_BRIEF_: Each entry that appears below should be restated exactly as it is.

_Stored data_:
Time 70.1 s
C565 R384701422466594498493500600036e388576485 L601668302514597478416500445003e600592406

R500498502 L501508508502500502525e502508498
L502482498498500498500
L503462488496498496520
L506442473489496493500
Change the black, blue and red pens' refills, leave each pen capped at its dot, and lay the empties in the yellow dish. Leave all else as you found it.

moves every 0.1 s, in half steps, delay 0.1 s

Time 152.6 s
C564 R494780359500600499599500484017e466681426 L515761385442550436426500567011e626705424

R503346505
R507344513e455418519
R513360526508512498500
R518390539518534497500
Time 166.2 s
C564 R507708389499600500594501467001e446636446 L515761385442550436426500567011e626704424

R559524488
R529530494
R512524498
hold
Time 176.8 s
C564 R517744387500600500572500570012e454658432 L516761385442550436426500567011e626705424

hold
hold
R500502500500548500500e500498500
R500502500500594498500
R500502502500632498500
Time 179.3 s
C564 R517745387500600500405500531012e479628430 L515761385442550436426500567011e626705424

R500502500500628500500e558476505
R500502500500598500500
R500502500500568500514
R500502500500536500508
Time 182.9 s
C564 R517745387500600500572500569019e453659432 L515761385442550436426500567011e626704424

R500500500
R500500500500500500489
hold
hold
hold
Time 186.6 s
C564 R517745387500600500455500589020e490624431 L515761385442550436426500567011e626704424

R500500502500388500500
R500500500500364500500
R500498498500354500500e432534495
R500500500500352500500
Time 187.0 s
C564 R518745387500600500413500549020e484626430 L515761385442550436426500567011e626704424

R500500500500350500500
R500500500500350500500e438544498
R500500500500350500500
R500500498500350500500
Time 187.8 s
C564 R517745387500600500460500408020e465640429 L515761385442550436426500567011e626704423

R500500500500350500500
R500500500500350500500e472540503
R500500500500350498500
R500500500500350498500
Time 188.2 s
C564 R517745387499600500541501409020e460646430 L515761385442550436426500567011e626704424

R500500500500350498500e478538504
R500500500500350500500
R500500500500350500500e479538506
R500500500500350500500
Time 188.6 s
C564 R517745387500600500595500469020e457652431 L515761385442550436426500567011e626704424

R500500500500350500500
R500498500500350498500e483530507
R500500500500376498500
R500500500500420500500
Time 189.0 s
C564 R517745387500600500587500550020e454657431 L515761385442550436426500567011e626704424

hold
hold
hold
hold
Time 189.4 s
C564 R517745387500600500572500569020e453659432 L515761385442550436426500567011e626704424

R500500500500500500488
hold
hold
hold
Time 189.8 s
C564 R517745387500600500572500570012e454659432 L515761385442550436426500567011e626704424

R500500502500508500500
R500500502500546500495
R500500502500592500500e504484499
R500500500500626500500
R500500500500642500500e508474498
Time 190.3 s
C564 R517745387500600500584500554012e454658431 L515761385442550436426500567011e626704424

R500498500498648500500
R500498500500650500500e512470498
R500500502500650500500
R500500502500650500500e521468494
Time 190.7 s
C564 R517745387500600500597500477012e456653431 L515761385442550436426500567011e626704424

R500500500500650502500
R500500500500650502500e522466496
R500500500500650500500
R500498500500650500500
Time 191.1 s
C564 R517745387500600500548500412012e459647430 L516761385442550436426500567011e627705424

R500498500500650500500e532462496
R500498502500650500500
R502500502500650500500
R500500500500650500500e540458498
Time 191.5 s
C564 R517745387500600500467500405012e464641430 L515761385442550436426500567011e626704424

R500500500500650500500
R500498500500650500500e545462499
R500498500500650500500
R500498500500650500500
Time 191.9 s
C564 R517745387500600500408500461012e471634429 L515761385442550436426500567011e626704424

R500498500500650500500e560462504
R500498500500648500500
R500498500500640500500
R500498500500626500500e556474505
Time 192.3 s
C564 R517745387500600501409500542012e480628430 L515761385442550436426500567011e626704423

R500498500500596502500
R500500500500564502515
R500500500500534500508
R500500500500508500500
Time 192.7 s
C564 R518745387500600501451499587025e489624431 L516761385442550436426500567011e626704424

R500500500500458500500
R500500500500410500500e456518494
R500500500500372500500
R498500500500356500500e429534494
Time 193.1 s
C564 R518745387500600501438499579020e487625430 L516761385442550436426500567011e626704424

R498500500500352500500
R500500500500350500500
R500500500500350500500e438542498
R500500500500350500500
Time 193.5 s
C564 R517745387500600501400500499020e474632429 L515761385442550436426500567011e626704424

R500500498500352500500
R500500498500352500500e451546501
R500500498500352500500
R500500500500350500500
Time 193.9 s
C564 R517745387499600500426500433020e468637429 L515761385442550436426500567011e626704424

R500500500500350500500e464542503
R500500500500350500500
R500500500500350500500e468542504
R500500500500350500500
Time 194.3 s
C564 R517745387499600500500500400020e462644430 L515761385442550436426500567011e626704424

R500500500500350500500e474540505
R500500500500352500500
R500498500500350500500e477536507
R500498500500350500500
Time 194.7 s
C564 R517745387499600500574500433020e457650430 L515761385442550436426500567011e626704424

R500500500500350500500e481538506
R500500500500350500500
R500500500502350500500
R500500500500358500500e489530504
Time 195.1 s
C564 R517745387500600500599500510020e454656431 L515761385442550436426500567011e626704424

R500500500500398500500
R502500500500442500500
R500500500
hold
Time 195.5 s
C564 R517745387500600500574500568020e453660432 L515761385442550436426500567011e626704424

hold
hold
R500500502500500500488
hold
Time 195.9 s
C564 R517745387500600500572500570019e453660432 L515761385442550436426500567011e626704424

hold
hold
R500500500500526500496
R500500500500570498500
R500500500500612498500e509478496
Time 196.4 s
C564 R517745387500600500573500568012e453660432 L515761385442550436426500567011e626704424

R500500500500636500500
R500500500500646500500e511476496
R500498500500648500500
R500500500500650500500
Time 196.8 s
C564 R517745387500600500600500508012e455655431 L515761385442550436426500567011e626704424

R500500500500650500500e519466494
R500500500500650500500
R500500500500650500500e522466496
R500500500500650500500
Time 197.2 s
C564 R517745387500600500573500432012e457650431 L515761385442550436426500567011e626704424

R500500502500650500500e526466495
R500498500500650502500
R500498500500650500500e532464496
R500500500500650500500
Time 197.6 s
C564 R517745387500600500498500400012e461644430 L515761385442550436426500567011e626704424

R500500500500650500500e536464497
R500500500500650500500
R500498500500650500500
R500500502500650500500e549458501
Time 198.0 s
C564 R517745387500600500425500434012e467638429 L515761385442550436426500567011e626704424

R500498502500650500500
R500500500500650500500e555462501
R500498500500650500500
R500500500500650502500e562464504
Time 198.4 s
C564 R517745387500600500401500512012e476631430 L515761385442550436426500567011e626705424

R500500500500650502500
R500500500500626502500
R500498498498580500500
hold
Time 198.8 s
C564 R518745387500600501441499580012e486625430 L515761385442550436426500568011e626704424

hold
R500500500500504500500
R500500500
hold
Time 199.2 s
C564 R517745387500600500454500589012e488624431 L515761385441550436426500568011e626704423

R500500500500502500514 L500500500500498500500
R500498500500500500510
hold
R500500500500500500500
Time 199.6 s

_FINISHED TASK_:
Time 70.1 s
C565 R384701422466594498493500600036e388576485 L601668302514597478416500445003e600592406

R500498502 L501508508502500502525e502508498
L502482498498500498500
L503462488496498496520
L506442473489496493500
Change the black, blue and red pens' refills, leave each pen capped at its dot, and lay the empties in the yellow dish. Leave all else as you found it.

moves every 0.1 s, in half steps, delay 0.1 s

Time 152.6 s
C564 R494780359500600499599500484017e466681426 L515761385442550436426500567011e626705424

R503346505
R507344513e455418519
R513360526508512498500
R518390539518534497500
Time 166.2 s
C564 R507708389499600500594501467001e446636446 L515761385442550436426500567011e626704424

R559524488
R529530494
R512524498
hold
Time 176.8 s
C564 R517744387500600500572500570012e454658432 L516761385442550436426500567011e626705424

hold
hold
R500502500500548500500e500498500
R500502500500594498500
R500502502500632498500
Time 179.3 s
C564 R517745387500600500405500531012e479628430 L515761385442550436426500567011e626705424

R500502500500628500500e558476505
R500502500500598500500
R500502500500568500514
R500502500500536500508
Time 182.9 s
C564 R517745387500600500572500569019e453659432 L515761385442550436426500567011e626704424

R500500500
R500500500500500500489
hold
hold
hold
Time 186.6 s
C564 R517745387500600500455500589020e490624431 L515761385442550436426500567011e626704424

R500500502500388500500
R500500500500364500500
R500498498500354500500e432534495
R500500500500352500500
Time 187.0 s
C564 R518745387500600500413500549020e484626430 L515761385442550436426500567011e626704424

R500500500500350500500
R500500500500350500500e438544498
R500500500500350500500
R500500498500350500500
Time 187.8 s
C564 R517745387500600500460500408020e465640429 L515761385442550436426500567011e626704423

R500500500500350500500
R500500500500350500500e472540503
R500500500500350498500
R500500500500350498500
Time 188.2 s
C564 R517745387499600500541501409020e460646430 L515761385442550436426500567011e626704424

R500500500500350498500e478538504
R500500500500350500500
R500500500500350500500e479538506
R500500500500350500500
Time 188.6 s
C564 R517745387500600500595500469020e457652431 L515761385442550436426500567011e626704424

R500500500500350500500
R500498500500350498500e483530507
R500500500500376498500
R500500500500420500500
Time 189.0 s
C564 R517745387500600500587500550020e454657431 L515761385442550436426500567011e626704424

hold
hold
hold
hold
Time 189.4 s
C564 R517745387500600500572500569020e453659432 L515761385442550436426500567011e626704424

R500500500500500500488
hold
hold
hold
Time 189.8 s
C564 R517745387500600500572500570012e454659432 L515761385442550436426500567011e626704424

R500500502500508500500
R500500502500546500495
R500500502500592500500e504484499
R500500500500626500500
R500500500500642500500e508474498
Time 190.3 s
C564 R517745387500600500584500554012e454658431 L515761385442550436426500567011e626704424

R500498500498648500500
R500498500500650500500e512470498
R500500502500650500500
R500500502500650500500e521468494
Time 190.7 s
C564 R517745387500600500597500477012e456653431 L515761385442550436426500567011e626704424

R500500500500650502500
R500500500500650502500e522466496
R500500500500650500500
R500498500500650500500
Time 191.1 s
C564 R517745387500600500548500412012e459647430 L516761385442550436426500567011e627705424

R500498500500650500500e532462496
R500498502500650500500
R502500502500650500500
R500500500500650500500e540458498
Time 191.5 s
C564 R517745387500600500467500405012e464641430 L515761385442550436426500567011e626704424

R500500500500650500500
R500498500500650500500e545462499
R500498500500650500500
R500498500500650500500
Time 191.9 s
C564 R517745387500600500408500461012e471634429 L515761385442550436426500567011e626704424

R500498500500650500500e560462504
R500498500500648500500
R500498500500640500500
R500498500500626500500e556474505
Time 192.3 s
C564 R517745387500600501409500542012e480628430 L515761385442550436426500567011e626704423

R500498500500596502500
R500500500500564502515
R500500500500534500508
R500500500500508500500
Time 192.7 s
C564 R518745387500600501451499587025e489624431 L516761385442550436426500567011e626704424

R500500500500458500500
R500500500500410500500e456518494
R500500500500372500500
R498500500500356500500e429534494
Time 193.1 s
C564 R518745387500600501438499579020e487625430 L516761385442550436426500567011e626704424

R498500500500352500500
R500500500500350500500
R500500500500350500500e438542498
R500500500500350500500
Time 193.5 s
C564 R517745387500600501400500499020e474632429 L515761385442550436426500567011e626704424

R500500498500352500500
R500500498500352500500e451546501
R500500498500352500500
R500500500500350500500
Time 193.9 s
C564 R517745387499600500426500433020e468637429 L515761385442550436426500567011e626704424

R500500500500350500500e464542503
R500500500500350500500
R500500500500350500500e468542504
R500500500500350500500
Time 194.3 s
C564 R517745387499600500500500400020e462644430 L515761385442550436426500567011e626704424

R500500500500350500500e474540505
R500500500500352500500
R500498500500350500500e477536507
R500498500500350500500
Time 194.7 s
C564 R517745387499600500574500433020e457650430 L515761385442550436426500567011e626704424

R500500500500350500500e481538506
R500500500500350500500
R500500500502350500500
R500500500500358500500e489530504
Time 195.1 s
C564 R517745387500600500599500510020e454656431 L515761385442550436426500567011e626704424

R500500500500398500500
R502500500500442500500
R500500500
hold
Time 195.5 s
C564 R517745387500600500574500568020e453660432 L515761385442550436426500567011e626704424

hold
hold
R500500502500500500488
hold
Time 195.9 s
C564 R517745387500600500572500570019e453660432 L515761385442550436426500567011e626704424

hold
hold
R500500500500526500496
R500500500500570498500
R500500500500612498500e509478496
Time 196.4 s
C564 R517745387500600500573500568012e453660432 L515761385442550436426500567011e626704424

R500500500500636500500
R500500500500646500500e511476496
R500498500500648500500
R500500500500650500500
Time 196.8 s
C564 R517745387500600500600500508012e455655431 L515761385442550436426500567011e626704424

R500500500500650500500e519466494
R500500500500650500500
R500500500500650500500e522466496
R500500500500650500500
Time 197.2 s
C564 R517745387500600500573500432012e457650431 L515761385442550436426500567011e626704424

R500500502500650500500e526466495
R500498500500650502500
R500498500500650500500e532464496
R500500500500650500500
Time 197.6 s
C564 R517745387500600500498500400012e461644430 L515761385442550436426500567011e626704424

R500500500500650500500e536464497
R500500500500650500500
R500498500500650500500
R500500502500650500500e549458501
Time 198.0 s
C564 R517745387500600500425500434012e467638429 L515761385442550436426500567011e626704424

R500498502500650500500
R500500500500650500500e555462501
R500498500500650500500
R500500500500650502500e562464504
Time 198.4 s
C564 R517745387500600500401500512012e476631430 L515761385442550436426500567011e626705424

R500500500500650502500
R500500500500626502500
R500498498498580500500
hold
Time 198.8 s
C564 R518745387500600501441499580012e486625430 L515761385442550436426500568011e626704424

hold
R500500500500504500500
R500500500
hold
Time 199.2 s
C564 R517745387500600500454500589012e488624431 L515761385441550436426500568011e626704423

R500500500500502500514 L500500500500498500500
R500498500500500500510
hold
R500500500500500500500
Time 199.6 s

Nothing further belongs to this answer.